1200.CD19結合分子は、RNA/DNA代謝抵抗物質にコンジュゲートされる、実施形態1191~1194のいずれか1つに記載のコンジュゲート。
1201.CD19結合分子は、キナーゼ阻害剤にコンジュゲートされる、実施形態1191~1194のいずれか1つに記載のコンジュゲート。
1202.CD19結合分子は、タンパク質合成阻害剤にコンジュゲートされる、実施形態1191~1194のいずれか1つに記載のコンジュゲート。
1203.CD19結合分子は、ヒストンデアセチラーゼ(HDAC)阻害剤にコンジュゲートされる、実施形態1191~1194のいずれか1つに記載のコンジュゲート。
1204.CD19結合分子は、任意選択的に、ミトコンドリアにおけるホスホリル移動反応の阻害剤であるミトコンドリア阻害剤にコンジュゲートされる、実施形態1191~1194のいずれか1つに記載のコンジュゲート。
1205.CD19結合分子は、抗有糸分裂剤にコンジュゲートされる、実施形態1191~1194のいずれか1つに記載のコンジュゲート。
1206.CD19結合分子は、マイタンシノイドにコンジュゲートされる、実施形態1191~1194のいずれか1つに記載のコンジュゲート。
1207.CD19結合分子は、キネシン阻害剤にコンジュゲートされる、実施形態1191~1194のいずれか1つに記載のコンジュゲート。
1208.CD19結合分子は、キネシン様タンパク質KIF11阻害剤にコンジュゲートされる、実施形態1191~1194のいずれか1つに記載のコンジュゲート。
1209.CD19結合分子は、V-ATPアーゼ(液胞型H+ -ATPアーゼ)阻害剤にコンジュゲートされる、実施形態1191~1194のいずれか1つに記載のコンジュゲート。

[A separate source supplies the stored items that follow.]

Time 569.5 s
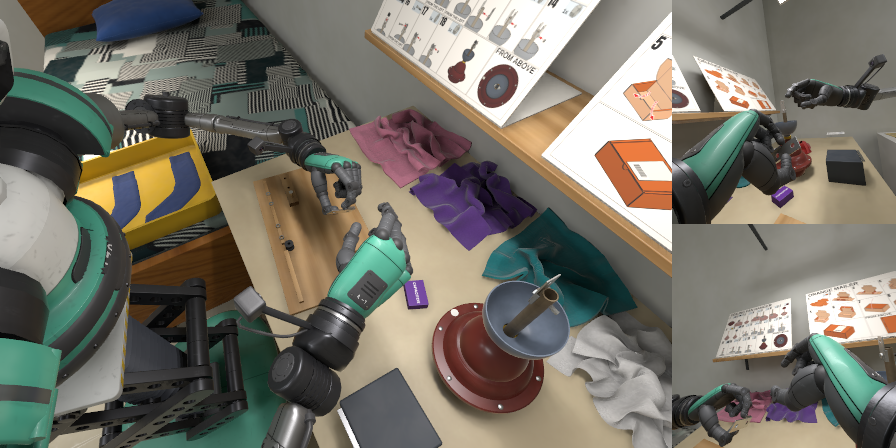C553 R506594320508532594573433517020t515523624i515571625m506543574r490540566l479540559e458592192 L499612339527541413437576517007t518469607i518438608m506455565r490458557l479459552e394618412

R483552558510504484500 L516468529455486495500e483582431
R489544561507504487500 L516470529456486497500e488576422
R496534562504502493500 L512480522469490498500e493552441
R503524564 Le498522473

1210.CD19結合分子は、アポトーシス促進剤にコンジュゲートされる、実施形態1191~1194のいずれか1つに記載のコンジュゲート。
1211.CD19結合分子は、Bcl2(B細胞リンパ腫2)阻害剤にコンジュゲートされる、実施形態1191~1194のいずれか1つに記載のコンジュゲート。

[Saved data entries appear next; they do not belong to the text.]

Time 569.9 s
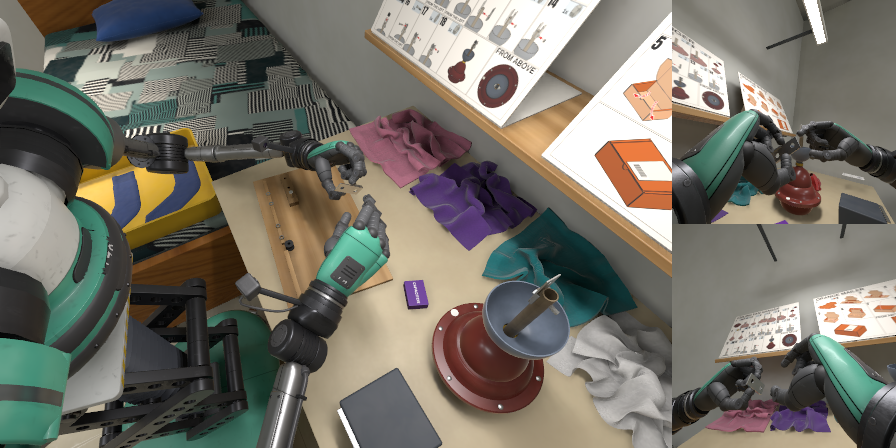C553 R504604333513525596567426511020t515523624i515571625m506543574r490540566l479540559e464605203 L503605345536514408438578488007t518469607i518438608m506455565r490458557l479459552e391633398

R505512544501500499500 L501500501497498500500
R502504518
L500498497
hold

1212.CD19結合分子は、MCL1(骨髄細胞白血病1)阻害剤にコンジュゲートされる、実施形態1191~1194のいずれか1つに記載のコンジュゲート。
1213.CD19結合分子は、HSP90(熱ショックタンパク質90)阻害剤にコンジュゲートされる、実施形態1191~1194のいずれか1つに記載のコンジュゲート。
1214.CD19結合分子は、IAP(アポトーシスの阻害剤)阻害剤にコンジュゲートされる、実施形態1191~1194のいずれか1つに記載のコンジュゲート。

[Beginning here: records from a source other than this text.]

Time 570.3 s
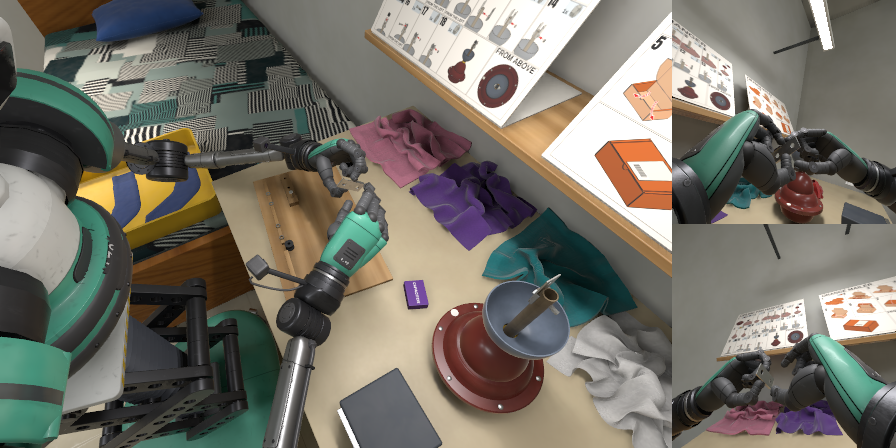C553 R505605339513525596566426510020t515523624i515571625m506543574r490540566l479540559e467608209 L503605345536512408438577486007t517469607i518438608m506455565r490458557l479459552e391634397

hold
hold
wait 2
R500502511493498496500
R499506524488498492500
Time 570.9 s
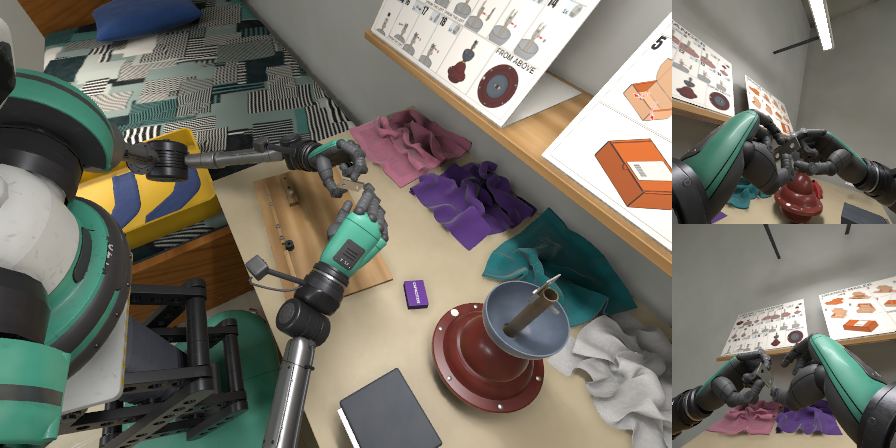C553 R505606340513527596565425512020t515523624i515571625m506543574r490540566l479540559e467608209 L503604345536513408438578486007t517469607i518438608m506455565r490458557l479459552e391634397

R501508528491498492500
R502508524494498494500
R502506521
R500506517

1215.CD19結合分子は、mTOR(ラパマイシンの機構的標的)阻害剤にコンジュゲートされる、実施形態1191~1194のいずれか1つに記載のコンジュゲート。
1216.CD19結合分子は、微小管安定剤にコンジュゲートされる、実施形態1191~1194のいずれか1つに記載のコンジュゲート。
1217.CD19結合分子は、微小管不安定化剤にコンジュゲートされる、実施形態1191~1194のいずれか1つに記載のコンジュゲート。
1218.CD19結合分子は、オーリスタチンにコンジュゲートされる、実施形態1191~1194のいずれか1つに記載のコンジュゲート。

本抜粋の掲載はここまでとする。